Photo of Black Medical Students at Plantation Goes Viral: 'We Are Truly Our Ancestors’ Wildest Dreams'

"I wanted this photo to just show: We're here."

black medical students
Getty

Image via Getty

black medical students

When Russell Ledet organized a trip to the Whitney Plantation in Louisiana, he decided that he and his fellow black medical students would take a photo in front of the plantation's former slave quarters. He probably didn't know that the photo would go viral.

"I wanted this photo to just show: We're here," the second-year Tulane University School of Medicine student told NPR of the image, which he titled "Our Moment of Resiliency." "This place is meant to destroy us. This place is meant to devalue us.

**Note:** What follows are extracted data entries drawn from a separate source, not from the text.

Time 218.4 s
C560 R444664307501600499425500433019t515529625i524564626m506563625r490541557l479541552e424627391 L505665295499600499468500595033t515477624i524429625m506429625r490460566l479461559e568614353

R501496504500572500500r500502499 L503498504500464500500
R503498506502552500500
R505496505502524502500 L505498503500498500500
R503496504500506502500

But we here," he said. 

"Standing in front of the slave quarters of our ancestors, at The Whitney Plantation, with my medical school classmates," his classmate Sydney Labat tweeted with the photo. "We are truly our ancestors’ wildest dreams."

Labat, another second-year medical student at Tulane, told NPR that the photo, which has over 18,000 retweets, was about "resiliency." The photo shows the 15 students posing to look "looking determined and looking strong — embodying the strength of the people who lived on those grounds," she adds. The students are all a part of Tulane's chapter of the Student National Medical Association.

"We were two African American males getting our Ph.D.s at NYU School of Medicine. There just aren't that many of us out there," Ledet explained about his graduate school experience prior to Tulane. "We wanted to make sure that we remain tied to our history and remain humble, you know, and understand whose shoulders we're climbing on — and pay homage."